Why this works: a 50-turn conversation (≈12,000 tokens) becomes 7–8 relevant turns (≈2,000 tokens). The model still has context but focuses on turns that matter to the current question.

Failure mode: if all historical messages are equally relevant (e.g., iterative refinement of a design), re-ranking doesn't help. In that case, use rolling windows instead — keep only the last 10 turns, discard older ones entirely.

Technique 3: Strategic Chunking for Documents

For PDFs, research papers, or long documents, split into sections and process each independently, then synthesize results.

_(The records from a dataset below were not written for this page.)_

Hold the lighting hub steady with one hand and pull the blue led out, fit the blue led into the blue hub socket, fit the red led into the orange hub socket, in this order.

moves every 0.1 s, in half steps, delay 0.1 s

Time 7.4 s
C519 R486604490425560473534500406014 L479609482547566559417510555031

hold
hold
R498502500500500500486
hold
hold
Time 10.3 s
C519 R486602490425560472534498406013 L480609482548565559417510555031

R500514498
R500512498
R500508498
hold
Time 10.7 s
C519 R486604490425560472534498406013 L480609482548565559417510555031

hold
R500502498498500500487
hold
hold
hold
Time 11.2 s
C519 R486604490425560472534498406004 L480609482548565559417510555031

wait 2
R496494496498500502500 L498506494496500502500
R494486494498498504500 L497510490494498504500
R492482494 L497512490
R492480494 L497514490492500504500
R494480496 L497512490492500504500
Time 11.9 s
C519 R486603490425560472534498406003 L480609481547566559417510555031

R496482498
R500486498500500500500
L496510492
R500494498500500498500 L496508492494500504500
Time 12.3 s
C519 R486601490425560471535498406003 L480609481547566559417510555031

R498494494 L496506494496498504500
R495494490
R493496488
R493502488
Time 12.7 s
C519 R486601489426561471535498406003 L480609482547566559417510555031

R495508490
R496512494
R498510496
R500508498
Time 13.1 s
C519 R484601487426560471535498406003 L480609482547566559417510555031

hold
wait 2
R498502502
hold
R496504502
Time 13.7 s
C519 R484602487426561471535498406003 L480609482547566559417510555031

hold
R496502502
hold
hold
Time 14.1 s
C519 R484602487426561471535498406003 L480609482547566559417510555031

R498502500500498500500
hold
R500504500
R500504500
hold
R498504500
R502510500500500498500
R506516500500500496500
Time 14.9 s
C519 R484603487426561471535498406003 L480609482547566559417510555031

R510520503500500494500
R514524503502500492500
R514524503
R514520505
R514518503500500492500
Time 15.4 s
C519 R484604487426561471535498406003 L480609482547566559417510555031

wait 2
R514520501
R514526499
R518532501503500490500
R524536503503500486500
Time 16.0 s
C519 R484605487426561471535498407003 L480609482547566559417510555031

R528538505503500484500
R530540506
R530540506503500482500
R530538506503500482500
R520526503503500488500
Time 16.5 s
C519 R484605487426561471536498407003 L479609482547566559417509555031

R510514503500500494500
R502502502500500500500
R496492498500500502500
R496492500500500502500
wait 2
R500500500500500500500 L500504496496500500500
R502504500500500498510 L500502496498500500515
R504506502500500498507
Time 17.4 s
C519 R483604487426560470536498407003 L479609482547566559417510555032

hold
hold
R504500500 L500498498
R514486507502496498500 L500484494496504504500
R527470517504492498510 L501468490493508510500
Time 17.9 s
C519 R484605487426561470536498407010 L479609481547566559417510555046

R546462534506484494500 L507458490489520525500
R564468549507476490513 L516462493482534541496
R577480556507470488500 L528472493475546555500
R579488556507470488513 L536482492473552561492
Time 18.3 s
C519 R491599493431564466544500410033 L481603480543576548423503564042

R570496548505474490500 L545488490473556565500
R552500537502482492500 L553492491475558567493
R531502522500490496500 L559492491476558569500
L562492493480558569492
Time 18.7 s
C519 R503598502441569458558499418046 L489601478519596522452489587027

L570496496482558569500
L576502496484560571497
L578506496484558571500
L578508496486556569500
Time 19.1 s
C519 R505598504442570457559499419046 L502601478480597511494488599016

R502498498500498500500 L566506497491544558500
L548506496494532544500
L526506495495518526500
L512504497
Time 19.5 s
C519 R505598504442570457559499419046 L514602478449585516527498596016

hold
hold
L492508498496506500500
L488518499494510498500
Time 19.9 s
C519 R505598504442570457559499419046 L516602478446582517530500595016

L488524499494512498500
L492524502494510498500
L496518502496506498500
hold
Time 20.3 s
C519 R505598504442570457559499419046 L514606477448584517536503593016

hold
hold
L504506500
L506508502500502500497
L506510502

# Workflow: chunk → analyze → synthesize
Document: research_paper.pdf (80 pages, ≈40,000 tokens)

Step 1: Chunk by section
[Abstract] → 500 tokens
[Introduction] → 3,000 tokens
[Methods] → 4,000 tokens
[Results] → 5,000 tokens
[Discussion] → 4,000 tokens
[Conclusion] → 1,000 tokens

Step 2: Analyze each chunk
For each chunk:
  Prompt: "Extract key findings from this section."
  Input: [one section only]
  Output: 200-token summary

Step 3: Synthesize
Prompt: "Here are key findings from each section of a research paper. What is the paper's central contribution?"
Input: [all 6 section summaries, ≈1,200 tokens total]
Output: Final analysis

Cost vs. context: instead of one 40,000-token input, you make 6 smaller calls (each ≤5,000 tokens) plus one synthesis call. More API calls, but each uses less context, hitting Claude Sonnet or GPT-4o in their accuracy sweet spot. Total token consumption is similar, but accuracy improves because the model focuses on one section at a time.

What to Do Today

Pick one document or conversation you're processing with an LLM right now. Measure its token count using OpenAI's tiktoken library (Python) or Claude's token_counter. If it exceeds 50% of your model's context window, apply one technique from this article: summarize before analyzing, re-rank old conversation turns, or chunk by section. Run both versions side-by-side for one week. Track cost and accuracy. You'll see which approach fits your use case.